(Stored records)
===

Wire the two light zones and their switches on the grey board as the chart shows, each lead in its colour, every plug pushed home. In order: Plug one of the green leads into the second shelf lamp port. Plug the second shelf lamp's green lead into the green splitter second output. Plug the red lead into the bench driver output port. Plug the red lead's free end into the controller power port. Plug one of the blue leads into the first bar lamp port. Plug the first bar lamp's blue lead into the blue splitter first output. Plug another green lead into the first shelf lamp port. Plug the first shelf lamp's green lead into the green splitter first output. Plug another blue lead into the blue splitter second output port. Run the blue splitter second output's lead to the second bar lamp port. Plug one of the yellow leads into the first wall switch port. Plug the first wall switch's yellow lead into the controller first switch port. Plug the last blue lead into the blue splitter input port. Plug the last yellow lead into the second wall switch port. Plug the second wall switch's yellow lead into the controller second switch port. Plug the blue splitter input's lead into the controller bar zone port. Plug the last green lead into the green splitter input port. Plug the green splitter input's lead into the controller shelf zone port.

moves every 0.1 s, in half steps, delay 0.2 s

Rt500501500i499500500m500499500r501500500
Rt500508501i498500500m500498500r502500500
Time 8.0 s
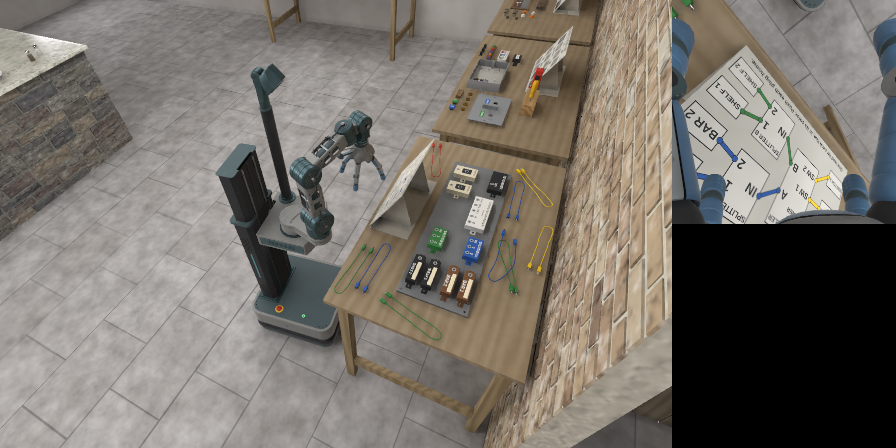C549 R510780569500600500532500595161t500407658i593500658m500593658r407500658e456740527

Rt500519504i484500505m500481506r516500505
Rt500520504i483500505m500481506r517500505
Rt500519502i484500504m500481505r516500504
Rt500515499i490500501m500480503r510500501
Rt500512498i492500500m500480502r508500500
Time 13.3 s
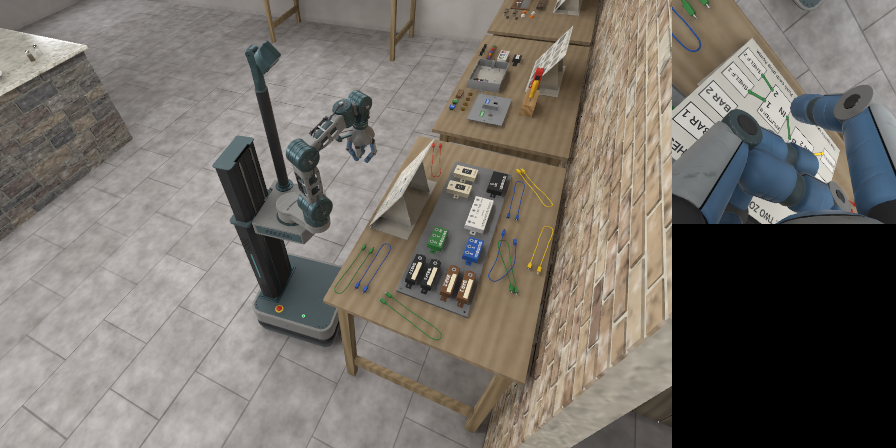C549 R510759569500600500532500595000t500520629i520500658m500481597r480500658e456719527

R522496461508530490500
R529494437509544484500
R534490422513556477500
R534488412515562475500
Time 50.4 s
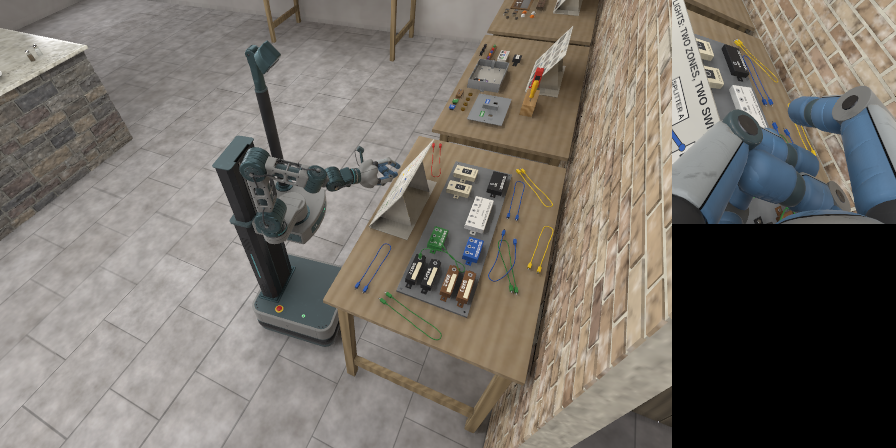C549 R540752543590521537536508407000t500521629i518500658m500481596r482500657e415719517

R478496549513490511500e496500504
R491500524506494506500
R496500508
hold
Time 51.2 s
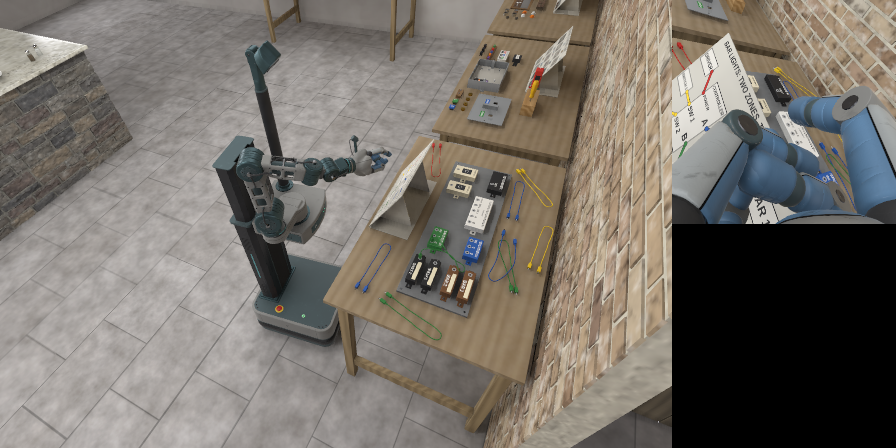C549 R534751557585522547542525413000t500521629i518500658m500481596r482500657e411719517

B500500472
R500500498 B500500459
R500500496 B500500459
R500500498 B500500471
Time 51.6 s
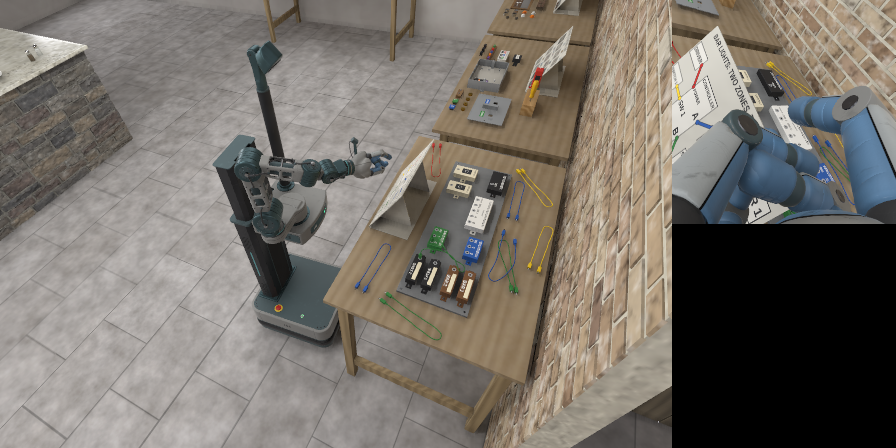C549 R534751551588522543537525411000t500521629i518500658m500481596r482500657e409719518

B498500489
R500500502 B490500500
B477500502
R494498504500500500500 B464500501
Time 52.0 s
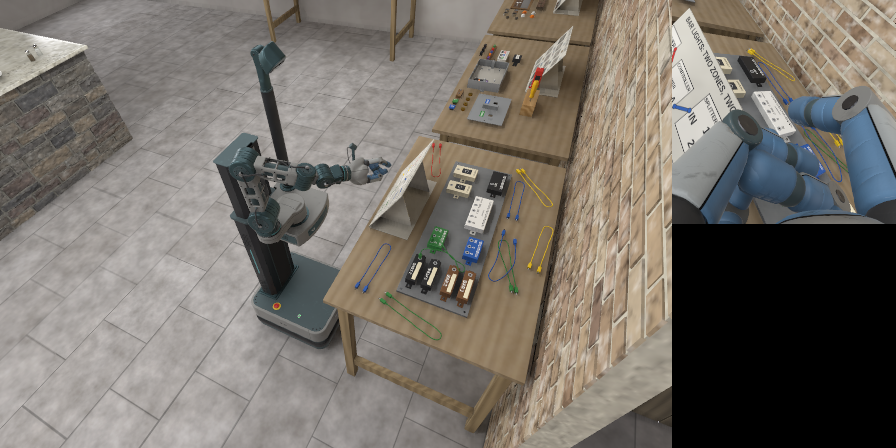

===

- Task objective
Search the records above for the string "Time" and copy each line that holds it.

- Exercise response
Time 8.0 s
Time 13.3 s
Time 50.4 s
Time 51.2 s
Time 51.6 s
Time 52.0 s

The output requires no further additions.